En cuanto al aprendizaje de Nicolás Lobato, no existen datos de en donde se produjo. Lo que si podemos saber, según algunas fuentes, es que una vez asentado su taller en Zaragoza en 1525, como anteriormente mencionamos, se trasladó a Toledo entre los años 1530 a 1537 en donde podía haber perfeccionado su labor gracias a la cercanía con Alonso de Berruguete, dotando así a su obra de un aspecto mas miguelangelesco. Esta renovación ornamental en su estilo aplicado a las mazonerías, le acarrearon un indudable éxito, siendo el constructor de retablos preferido durante los años 40 por los más importantes pintores del momento en Aragón.

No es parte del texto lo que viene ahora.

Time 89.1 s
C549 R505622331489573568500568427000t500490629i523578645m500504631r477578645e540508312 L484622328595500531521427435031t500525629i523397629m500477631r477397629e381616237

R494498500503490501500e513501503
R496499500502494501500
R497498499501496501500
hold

Nicolás Lobato, que no sabía escribir, supo posiblemente aprovechar su relación con ellos para incorporar al entonces ya tradicional repertorio ornamental de los retablos aragoneses renacentistas, toda una serie de motivos nuevos, que enriquecen las formas y aporta temas de carácter naturalista con un fuerte sentimiento dramático. El repertorio decorativo de Nicolás Lobato constituyó en buena medida una “bisagra” entre las decoraciones desarrolladas durante el segundo tercio del siglo XVI y el nuevo estilo ornamental que surge desde mediados de siglo.
Fuentes consultadas:
“La Escultura del Renacimiento en Aragón”. Museo e Instituto de Humanidades “Camón Aznar”. Zaragoza, 1993. Autores de los textos empleados: Federico B. Torralba Soriano, José Ignacio Gómez Zorraquino, María Luisa Miñana Rodrigo, Ángel Hernansanz Merlo.
Enrique Sancho Gutiérrez, enero de 2012.